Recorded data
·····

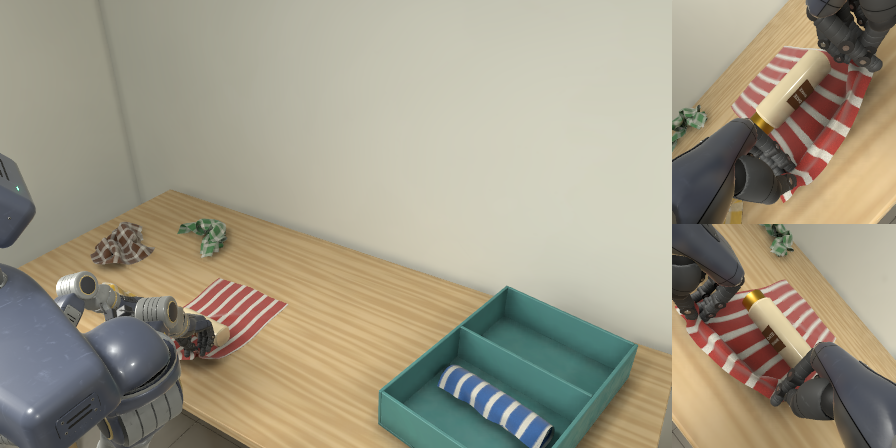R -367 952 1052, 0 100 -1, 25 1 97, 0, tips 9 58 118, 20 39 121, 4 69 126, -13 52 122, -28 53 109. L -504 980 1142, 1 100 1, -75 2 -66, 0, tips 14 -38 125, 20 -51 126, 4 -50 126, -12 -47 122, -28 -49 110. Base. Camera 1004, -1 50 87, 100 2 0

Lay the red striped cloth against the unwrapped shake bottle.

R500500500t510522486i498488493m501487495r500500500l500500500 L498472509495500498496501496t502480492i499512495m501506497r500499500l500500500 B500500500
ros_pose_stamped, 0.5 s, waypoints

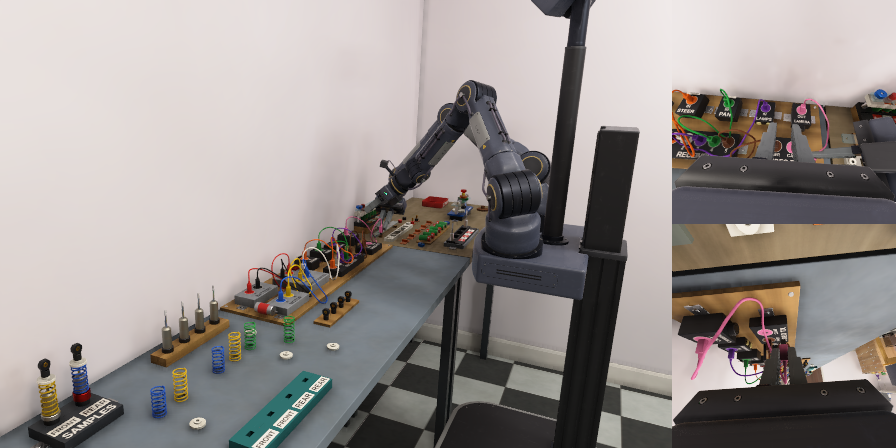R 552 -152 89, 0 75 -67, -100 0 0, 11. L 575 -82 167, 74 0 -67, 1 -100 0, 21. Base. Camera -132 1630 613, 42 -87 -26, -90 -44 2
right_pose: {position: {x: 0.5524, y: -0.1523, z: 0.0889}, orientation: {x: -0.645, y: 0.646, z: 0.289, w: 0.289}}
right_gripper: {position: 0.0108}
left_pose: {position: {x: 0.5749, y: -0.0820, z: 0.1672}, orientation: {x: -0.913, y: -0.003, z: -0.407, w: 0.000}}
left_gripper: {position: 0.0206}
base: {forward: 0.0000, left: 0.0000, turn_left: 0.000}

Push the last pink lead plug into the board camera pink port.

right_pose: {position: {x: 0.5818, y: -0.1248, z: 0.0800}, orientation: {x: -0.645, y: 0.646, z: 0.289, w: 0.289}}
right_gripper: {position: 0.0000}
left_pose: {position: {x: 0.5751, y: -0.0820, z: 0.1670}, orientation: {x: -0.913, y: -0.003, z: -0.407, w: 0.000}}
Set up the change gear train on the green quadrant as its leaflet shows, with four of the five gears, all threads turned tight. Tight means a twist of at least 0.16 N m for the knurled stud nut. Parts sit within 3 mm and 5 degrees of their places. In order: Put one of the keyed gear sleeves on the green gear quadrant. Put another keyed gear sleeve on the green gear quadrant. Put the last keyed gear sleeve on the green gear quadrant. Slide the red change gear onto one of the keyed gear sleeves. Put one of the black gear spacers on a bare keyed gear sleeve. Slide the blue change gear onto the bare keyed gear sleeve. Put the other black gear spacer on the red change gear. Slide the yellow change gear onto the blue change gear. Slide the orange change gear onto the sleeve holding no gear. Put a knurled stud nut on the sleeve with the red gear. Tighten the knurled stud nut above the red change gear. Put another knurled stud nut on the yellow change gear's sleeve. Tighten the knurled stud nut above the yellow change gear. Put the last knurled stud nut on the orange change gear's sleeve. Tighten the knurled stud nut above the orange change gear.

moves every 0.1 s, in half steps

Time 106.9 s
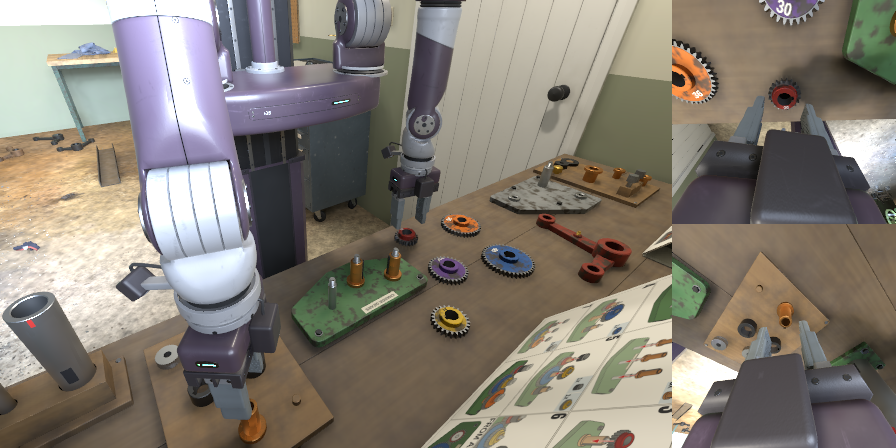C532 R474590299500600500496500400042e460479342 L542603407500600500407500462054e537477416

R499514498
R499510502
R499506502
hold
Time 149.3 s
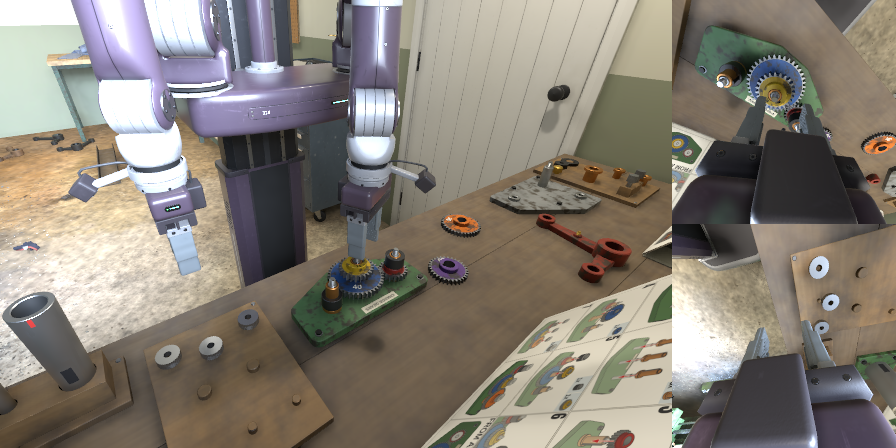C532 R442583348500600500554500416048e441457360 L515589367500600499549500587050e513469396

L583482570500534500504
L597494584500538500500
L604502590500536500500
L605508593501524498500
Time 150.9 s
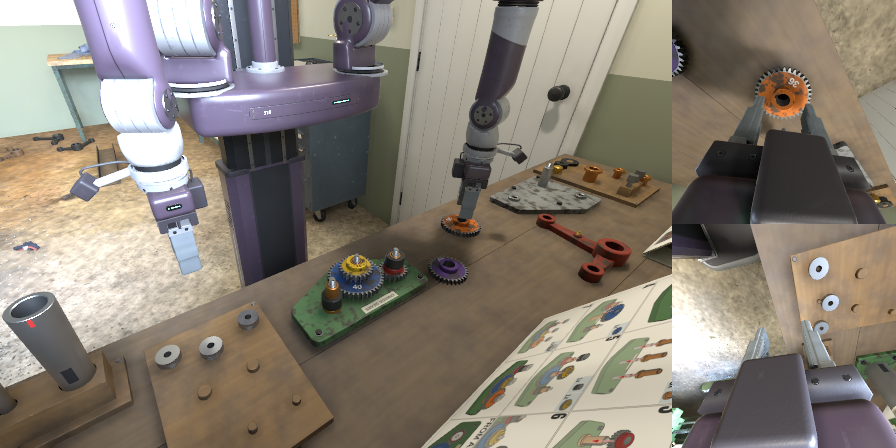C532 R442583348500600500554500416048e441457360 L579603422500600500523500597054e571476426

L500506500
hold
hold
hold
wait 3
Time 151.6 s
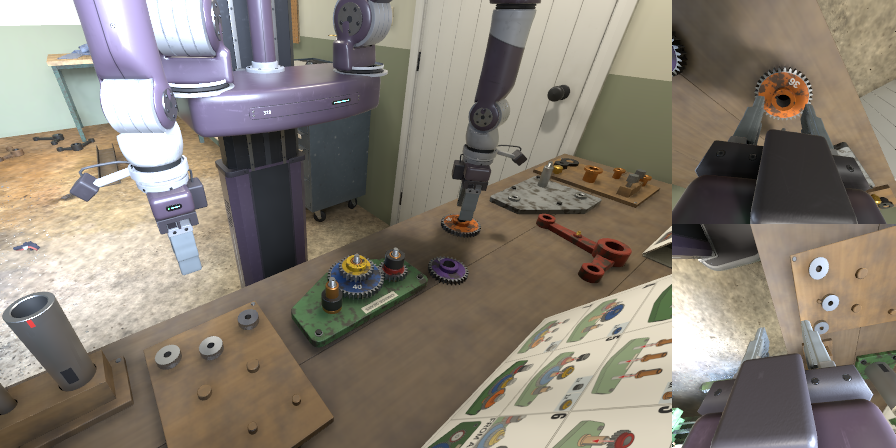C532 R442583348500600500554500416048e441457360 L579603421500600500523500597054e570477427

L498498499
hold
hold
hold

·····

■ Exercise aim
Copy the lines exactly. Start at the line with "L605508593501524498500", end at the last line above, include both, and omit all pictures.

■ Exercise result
L605508593501524498500
Time 150.9 s
C532 R442583348500600500554500416048e441457360 L579603422500600500523500597054e571476426

L500506500
hold
hold
hold
wait 3
Time 151.6 s
C532 R442583348500600500554500416048e441457360 L579603421500600500523500597054e570477427

L498498499
hold
hold
hold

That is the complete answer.